Прикованный к креслу, он начинает работу над романом. Идея Эликсиров дьявола явилась к нему не внезапно; план романа вызревал у него уже давно, возможно, еще со времени его пребывания в Бамберге; облик и дух этого католического города дали ему бесценный материал. Известно также, что в бамбергский период он и Кунц находились с продолжительным визитом в капуцинском монастыре. По воспоминаниям Кунца, там Гофман познакомился с неким братом Кириллом и с неподдельным интересом выслушал его рассказ о его собственном прошлом и о жизненном укладе капуцинов. Хотя достоверно известно, что Гофман читал «Амброзио, или Монаха» Мэтью Грегори Льюиса, изданного в Лондоне в конце 1790‑х годов, определенное формальное сходство не дает оснований говорить о непосредственном влиянии «Монаха» на Эликсиры дьявола. В то же время сам Гофман неоднократно намекал на то сильное впечатление, которое произвел на него «Духовидец» Шиллера. В Духе природы, одной из своих последних новелл, он подробно рассуждает о тех чувствах, которые испытывал при чтении этого незаконченного романа Шиллера.

Конечно, мотив перевода часов назад, предпринятого для того, чтобы избежать самовнушения или мистификации, встречается и в Истории с привидениями из Серапионовых братьев; князь из «Духовидца» влюбляется в портрет, чтобы позднее встретиться с его оригиналом, и то же происходит в Эликсирах дьявола, а также в Синьоре Формике; но все это, как мне кажется, не дает оснований столь сильно подчеркивать влияние Шиллера, как это делают некоторые авторы.

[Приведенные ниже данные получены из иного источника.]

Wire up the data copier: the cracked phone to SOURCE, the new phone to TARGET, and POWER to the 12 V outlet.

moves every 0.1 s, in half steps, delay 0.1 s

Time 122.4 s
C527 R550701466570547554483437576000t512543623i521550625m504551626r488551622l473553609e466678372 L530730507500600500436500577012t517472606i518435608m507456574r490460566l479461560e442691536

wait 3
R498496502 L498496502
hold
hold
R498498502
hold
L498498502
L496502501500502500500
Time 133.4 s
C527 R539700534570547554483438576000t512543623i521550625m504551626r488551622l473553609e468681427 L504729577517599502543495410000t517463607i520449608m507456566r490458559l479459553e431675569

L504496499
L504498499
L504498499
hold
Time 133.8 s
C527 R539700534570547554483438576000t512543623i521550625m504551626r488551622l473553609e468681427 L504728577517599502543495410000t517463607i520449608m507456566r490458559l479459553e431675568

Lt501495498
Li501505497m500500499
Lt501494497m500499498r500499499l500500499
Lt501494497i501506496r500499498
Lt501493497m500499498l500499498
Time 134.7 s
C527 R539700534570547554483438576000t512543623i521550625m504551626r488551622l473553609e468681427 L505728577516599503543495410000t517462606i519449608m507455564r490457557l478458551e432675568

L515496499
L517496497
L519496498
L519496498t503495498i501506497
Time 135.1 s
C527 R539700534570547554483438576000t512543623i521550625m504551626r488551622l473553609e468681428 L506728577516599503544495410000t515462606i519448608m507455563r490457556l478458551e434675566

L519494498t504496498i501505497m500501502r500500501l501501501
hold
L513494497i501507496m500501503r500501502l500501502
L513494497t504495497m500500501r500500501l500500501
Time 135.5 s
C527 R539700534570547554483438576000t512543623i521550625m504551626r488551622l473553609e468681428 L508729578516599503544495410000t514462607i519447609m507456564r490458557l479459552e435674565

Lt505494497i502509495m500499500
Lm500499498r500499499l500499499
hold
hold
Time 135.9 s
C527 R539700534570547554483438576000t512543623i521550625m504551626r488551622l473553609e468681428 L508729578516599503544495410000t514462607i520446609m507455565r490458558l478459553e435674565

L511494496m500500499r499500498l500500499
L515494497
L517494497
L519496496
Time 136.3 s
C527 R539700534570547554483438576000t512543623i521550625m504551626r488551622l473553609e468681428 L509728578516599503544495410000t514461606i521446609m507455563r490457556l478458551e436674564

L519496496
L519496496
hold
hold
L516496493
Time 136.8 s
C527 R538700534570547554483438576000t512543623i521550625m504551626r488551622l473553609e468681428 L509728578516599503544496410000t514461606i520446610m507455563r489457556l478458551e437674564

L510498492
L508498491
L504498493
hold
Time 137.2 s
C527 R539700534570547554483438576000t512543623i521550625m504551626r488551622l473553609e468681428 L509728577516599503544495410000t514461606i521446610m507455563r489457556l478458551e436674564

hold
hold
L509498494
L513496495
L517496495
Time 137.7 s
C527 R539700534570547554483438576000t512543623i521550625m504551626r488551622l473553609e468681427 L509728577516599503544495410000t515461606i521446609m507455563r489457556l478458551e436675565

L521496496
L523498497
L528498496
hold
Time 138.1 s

У Шиллера нет ничего иррационального; его «Духовидец» представляет собой рассказ о таинственной и зловещей инсценировке, предпринятой с целью убедить простодушного и довольно ограниченного князя пойти на политический компромисс. Об этом повествуется в решительной и динамичной манере периода «бури и натиска», чьим последним крупным представителем был именно Шиллер. «Духовидец» потрясает и держит нас в напряжении до самой последней строки, даже если он и лишен той едва уловимой словесной магии, той странной одиозной прелести, что придает каждому слову, выходящему из-под пера Гофмана, двусмысленность и противоречивость, заслоняющие его общепринятое значение. То, что у Гофмана обычная серая шляпа производит несравненно большее впечатление, нежели такая же шляпа у любого другого автора, объясняется словесным составом контекста, элементы которого взаимоподдерживают и дополняют друг друга, либо контрастируют друг с другом. Из этого, конечно, не следует, что Шиллеру чуждо такое искусство в подлинном смысле этого слова, однако поставленная цель, используемые средства и конечный результат существенно другие.

Если нерв «Духовидца» образует закулисье политической интриги, изнанку тайной дипломатии, то центральные проблемы Эликсиров носят личностный характер, ибо жизнь частного лица интересует Гофмана намного больше, чем события общественной жизни. Немногочисленные сходства носят сугубо формальный характер и остаются на поверхности; тема и суть обоих произведений в любом случае принципиально различны. Гофман глубоко восхищался Шиллером, но восхищение автором не всегда равнозначно подверженности его влиянию.